Prime Black, separate from the model- having the shoulder separate makes it easier to paint the fine details in the final stages, and prevents the trouble of hard to reach spots behind pistol butts, swords, etc.

 

Base Bestial Brown

 

Now there are two choices

 

Easy: Paint on a few watered down layers of Dheneb Stone until mostly even, paint over with Bleached Bone, and line the edges and recesses with Vomit Brown or Bestial Brown, depending on preference.

 

Hard: Layer steadily up to Bleached bone with progressively lighter shades of brown, starting with Vomit, then Graveyard Earth, Khomando Khaki, and finally Bleached Bone. Keep each layer thin and watered down to ensure a smooth finish in the end.

 

I don't highlight the bleached bone in either method, which i think helps to keep that sort of worn/ancient/gritty look that the pure white lacks.

 

I needed this lore. I came here to steal it.

On the topic of the Rhino's weathering, I think some of the problem is that you have splatter and have applied the effect as if it was mud rather than dust from a desert. Dont get me wrong, I SUCK at painting and pay others to do it for me, however, what I am seeing on the tanks is a mud splatter.

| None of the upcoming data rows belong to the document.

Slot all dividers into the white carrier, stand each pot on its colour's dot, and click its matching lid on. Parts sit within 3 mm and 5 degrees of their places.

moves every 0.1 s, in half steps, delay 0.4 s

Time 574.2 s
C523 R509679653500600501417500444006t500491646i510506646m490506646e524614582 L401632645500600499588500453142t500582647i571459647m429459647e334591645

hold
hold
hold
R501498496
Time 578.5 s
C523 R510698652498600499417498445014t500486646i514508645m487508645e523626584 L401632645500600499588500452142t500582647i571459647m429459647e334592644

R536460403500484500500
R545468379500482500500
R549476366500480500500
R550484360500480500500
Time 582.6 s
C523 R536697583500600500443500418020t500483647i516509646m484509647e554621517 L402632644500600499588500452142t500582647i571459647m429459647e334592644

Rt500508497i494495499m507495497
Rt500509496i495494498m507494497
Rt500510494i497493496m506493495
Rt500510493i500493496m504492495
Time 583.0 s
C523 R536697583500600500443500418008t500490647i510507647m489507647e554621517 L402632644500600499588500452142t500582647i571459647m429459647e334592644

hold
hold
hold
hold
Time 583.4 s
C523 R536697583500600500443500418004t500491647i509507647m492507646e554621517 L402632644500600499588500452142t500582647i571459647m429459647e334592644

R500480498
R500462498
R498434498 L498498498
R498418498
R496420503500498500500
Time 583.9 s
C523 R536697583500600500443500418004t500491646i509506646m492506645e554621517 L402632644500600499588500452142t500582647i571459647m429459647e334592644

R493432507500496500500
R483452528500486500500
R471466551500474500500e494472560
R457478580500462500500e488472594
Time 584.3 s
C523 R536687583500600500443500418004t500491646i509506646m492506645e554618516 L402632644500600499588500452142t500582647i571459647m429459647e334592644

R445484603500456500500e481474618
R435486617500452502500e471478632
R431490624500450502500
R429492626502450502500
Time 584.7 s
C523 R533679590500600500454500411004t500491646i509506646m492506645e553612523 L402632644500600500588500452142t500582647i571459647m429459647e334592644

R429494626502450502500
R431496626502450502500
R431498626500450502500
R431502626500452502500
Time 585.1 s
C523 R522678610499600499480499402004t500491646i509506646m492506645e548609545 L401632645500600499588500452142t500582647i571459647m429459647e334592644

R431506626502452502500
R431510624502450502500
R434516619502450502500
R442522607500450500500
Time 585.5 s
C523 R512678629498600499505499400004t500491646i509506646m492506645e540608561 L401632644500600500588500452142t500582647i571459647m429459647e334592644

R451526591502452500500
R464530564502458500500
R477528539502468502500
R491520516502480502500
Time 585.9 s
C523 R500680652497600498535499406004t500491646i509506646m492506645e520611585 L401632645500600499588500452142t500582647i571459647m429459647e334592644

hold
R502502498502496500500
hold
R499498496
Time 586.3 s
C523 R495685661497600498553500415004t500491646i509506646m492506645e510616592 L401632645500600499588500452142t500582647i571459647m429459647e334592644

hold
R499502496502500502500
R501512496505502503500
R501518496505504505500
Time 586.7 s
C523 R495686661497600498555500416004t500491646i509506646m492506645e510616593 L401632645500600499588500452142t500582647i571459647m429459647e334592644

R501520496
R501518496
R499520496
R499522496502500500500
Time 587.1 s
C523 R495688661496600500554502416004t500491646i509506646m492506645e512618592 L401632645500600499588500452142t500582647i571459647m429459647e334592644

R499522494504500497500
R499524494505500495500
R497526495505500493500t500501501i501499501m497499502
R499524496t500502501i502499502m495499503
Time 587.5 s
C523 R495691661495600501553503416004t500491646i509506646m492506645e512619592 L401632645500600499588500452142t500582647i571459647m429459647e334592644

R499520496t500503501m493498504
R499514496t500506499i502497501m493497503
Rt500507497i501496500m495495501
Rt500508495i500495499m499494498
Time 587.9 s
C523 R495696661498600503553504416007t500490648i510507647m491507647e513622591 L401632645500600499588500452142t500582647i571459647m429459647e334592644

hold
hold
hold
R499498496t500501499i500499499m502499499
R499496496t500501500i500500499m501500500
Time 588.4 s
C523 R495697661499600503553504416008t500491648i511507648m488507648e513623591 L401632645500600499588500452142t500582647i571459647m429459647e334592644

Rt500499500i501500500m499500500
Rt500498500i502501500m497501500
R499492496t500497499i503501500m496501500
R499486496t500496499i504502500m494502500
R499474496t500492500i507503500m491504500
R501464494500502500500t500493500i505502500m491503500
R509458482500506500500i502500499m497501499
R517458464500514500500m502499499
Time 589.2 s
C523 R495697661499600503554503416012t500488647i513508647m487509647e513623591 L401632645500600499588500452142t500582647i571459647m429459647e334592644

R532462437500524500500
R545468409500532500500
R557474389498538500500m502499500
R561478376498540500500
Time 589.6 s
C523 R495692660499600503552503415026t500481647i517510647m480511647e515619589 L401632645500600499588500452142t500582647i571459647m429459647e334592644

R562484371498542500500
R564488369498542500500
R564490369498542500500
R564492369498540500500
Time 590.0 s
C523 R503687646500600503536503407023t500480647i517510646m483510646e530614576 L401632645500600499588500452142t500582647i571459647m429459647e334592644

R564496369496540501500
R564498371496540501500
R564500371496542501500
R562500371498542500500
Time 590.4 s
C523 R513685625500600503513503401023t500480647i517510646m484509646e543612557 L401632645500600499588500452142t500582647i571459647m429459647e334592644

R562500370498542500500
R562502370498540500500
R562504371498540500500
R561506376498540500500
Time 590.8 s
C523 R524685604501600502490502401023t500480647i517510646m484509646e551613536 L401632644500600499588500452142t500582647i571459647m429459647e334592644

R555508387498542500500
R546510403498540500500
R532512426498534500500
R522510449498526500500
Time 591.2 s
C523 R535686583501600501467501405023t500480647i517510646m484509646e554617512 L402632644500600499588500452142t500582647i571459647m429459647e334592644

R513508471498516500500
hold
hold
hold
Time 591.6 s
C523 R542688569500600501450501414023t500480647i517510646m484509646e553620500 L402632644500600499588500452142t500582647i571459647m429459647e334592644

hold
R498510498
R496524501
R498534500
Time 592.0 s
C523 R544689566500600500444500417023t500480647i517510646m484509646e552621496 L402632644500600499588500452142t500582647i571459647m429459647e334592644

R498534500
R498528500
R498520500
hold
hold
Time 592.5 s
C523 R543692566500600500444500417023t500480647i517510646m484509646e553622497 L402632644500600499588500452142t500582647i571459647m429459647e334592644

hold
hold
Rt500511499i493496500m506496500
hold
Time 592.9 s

No matter how like you make the weathering and what colours, it still has the splatter effect which you dont normally see from vehicles moving through a desert/arid landscape.

Indeed. Trust a tanker : it looks great, but as a dried mud effect. Sand itself wouldn't stick to the low sides of the hull (unless wet), instead you have an overall dusty appearance (drybrush of tallarn sand, bleached bone, or why not a tamiya weathering stick should do the trick). Then you can glue some actual sand to the tracks themselves, and if you want to give the impression that it just went through a sandstorm, glue some to some corners of the roof, to represent deposits from the wind.

I tried doing strictly drybrushing to begin with, and it looks pretty silly, actually. That being said, the mud-spatter isn't helping a lot either. I think the drybrushing may have failed originally because of a lack of texture. I eventually went out and got some of that coarse half-assed-basing paint (much more durable than glue and sand) from GW to slap on texture where I need it.

 

So sometime I'll have to go back and start fresh, just adding some chunkies where I think they'll look good and drybrushing on from there.

 

But for now, I have like 10 Neophytes, 4 Sword Brethren and 4 Initiates to assemble and paint...and then after that I'll need 5 more Neophytes, then a bunch of crap for my Arrows. Yick.